January 13, 1979 St. Mungos 12:56 PM @intosunflowers
There was nothing beautiful about the sight that would be held in the hospital that day, nothing silent or a moment of peace, the winter leaking through the cracks in the windows, blood on the panes, curtains drawn to ignore the snow on the streets, the posters on the wall. There was nothing of peace the way he fought against the restraints that bound him to the gurney, the broken leg he fought against, the spells he believed held no matter to his health, though he only gave ragged breaths, though he couldn't struggle for long in any sense of the rational mind, though his didn't belong to such categories, so he fought, so he believed he could stand on bones set only in shards, that he could return to fire to prove who he was meant to be, to be who they needed him to be. Perhaps they were right to restrain him, though blood now formed at the ends of his fingertips, a sweat on his brow, though he couldn’t register it, couldn’t register the pain, his mind on a one track course, knuckles that shined a bright shade of white as he held them in a fist. He did shout at the healers, that he didn’t belong here, of all he could do, and despite the scare he brought, enough that they made sure to keep him still, enough that they had to shift healers as he hit the other in the head, he still appeared no more than a boy here. He appeared to young, as if they transformed a boy into a soldier, worth held in the way of his actions, held beneath them for the loyalty of a family, and not the beliefs they held, murder on his hands, believing they belonged there.

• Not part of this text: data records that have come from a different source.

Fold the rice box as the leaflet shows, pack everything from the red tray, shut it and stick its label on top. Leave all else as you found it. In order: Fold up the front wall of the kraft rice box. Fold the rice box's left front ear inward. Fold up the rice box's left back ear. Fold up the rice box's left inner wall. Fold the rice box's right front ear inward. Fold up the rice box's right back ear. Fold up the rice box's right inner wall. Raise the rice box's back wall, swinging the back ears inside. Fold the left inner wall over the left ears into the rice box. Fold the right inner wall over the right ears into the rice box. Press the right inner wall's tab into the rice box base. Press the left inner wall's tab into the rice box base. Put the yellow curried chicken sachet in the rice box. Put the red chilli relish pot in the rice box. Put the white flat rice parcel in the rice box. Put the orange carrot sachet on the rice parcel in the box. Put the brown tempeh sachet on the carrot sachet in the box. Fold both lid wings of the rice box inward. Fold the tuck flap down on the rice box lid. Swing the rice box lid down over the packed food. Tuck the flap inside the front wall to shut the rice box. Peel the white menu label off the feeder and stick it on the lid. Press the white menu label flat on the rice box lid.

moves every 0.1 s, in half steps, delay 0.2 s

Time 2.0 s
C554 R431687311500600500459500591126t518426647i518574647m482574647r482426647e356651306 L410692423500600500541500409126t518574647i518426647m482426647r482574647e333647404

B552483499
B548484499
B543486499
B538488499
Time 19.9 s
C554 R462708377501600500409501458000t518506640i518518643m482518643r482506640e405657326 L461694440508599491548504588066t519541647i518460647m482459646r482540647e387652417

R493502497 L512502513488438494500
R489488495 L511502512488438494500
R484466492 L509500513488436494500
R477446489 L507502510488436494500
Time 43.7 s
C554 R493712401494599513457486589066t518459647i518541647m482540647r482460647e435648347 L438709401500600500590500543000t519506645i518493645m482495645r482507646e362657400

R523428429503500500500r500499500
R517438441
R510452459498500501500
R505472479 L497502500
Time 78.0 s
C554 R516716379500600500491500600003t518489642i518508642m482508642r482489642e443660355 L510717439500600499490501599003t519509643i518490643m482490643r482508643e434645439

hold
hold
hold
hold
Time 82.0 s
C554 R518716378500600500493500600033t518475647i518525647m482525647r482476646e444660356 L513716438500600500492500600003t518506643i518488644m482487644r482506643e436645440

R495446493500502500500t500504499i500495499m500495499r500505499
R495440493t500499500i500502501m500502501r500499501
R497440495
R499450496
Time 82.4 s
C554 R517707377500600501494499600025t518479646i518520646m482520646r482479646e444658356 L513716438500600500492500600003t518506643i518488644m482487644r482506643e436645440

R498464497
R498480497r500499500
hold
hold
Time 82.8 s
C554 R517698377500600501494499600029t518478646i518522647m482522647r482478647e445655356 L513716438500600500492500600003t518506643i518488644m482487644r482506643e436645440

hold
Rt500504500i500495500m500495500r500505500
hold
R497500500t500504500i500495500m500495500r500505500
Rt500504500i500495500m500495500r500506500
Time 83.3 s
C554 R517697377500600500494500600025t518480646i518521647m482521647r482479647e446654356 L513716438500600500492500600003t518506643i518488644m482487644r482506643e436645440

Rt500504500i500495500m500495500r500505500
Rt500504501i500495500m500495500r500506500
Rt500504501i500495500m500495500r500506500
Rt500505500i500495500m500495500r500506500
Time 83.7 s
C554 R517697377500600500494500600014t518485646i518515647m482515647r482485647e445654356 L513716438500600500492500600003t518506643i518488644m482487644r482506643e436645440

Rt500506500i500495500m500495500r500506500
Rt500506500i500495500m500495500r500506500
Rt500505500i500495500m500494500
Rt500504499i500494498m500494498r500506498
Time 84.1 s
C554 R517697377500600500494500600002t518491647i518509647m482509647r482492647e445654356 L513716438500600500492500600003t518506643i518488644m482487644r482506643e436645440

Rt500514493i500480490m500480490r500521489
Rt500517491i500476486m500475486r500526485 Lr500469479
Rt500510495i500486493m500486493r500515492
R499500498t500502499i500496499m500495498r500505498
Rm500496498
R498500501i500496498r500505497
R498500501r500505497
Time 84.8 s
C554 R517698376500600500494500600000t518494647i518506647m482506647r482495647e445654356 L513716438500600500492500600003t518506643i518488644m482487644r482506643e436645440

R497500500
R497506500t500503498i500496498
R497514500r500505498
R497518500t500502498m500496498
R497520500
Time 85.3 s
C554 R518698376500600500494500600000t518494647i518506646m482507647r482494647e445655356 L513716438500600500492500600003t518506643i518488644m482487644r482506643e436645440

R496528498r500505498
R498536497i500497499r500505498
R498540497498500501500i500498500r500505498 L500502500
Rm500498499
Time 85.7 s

The door taken off its hinges, the reminder that guards could enter his room without the pause of a doorway, and it was through that that the gurney was shrouded with a shadow, and what they would see was thus: the fight against the restraints, a mind plagued by all he didn’t do, what he should have done, what would have protected his pack by being useful, by being the monster he believed to be as a child and fought against such beliefs and worked to shed away the ideals that he could contradict fate. He did create a show of sorts here, his frustration for his hesitation in the riots manifesting itself in his own rationalization of actions against St. Mungos, that he would be able to leave there in a moment’s notice, one leg and all. And this show of power was displayed again here for the woman who stood before him, though given some sort of pause at the sight of her, seeing her age as something they would share, and for a fraction of a second, it could be seen, the question of why one so young would be among them and sent to heal him. ( A question he heard before about his own person being among the werewolf pack. )
“You’re the wrong healer,” was all he would say to her, in the same tone that matched that of his struggling, the same desperate voice, accompanied by the pain that arrived back into his mind from his pause that he now regretted. He said this rudely, though also perhaps, something of a warning, that he didn’t want her there, but also that she wouldn’t be subject to his act, too young, as young as he was. ( There was also the fact that he didn’t recognize her, and St. Mungos would tend to send Bennett the same healers, those who would know how to understand lycanthropy, those that studied the creatures, though, they would tend to treat him more as a discovery than anything else, a curiosity, and there was a mix of thankfulness that another was present, and the wishing for it all to wash away from reality. It was such a difficult thing to pin down emotions, though it was easier to deal with the known. )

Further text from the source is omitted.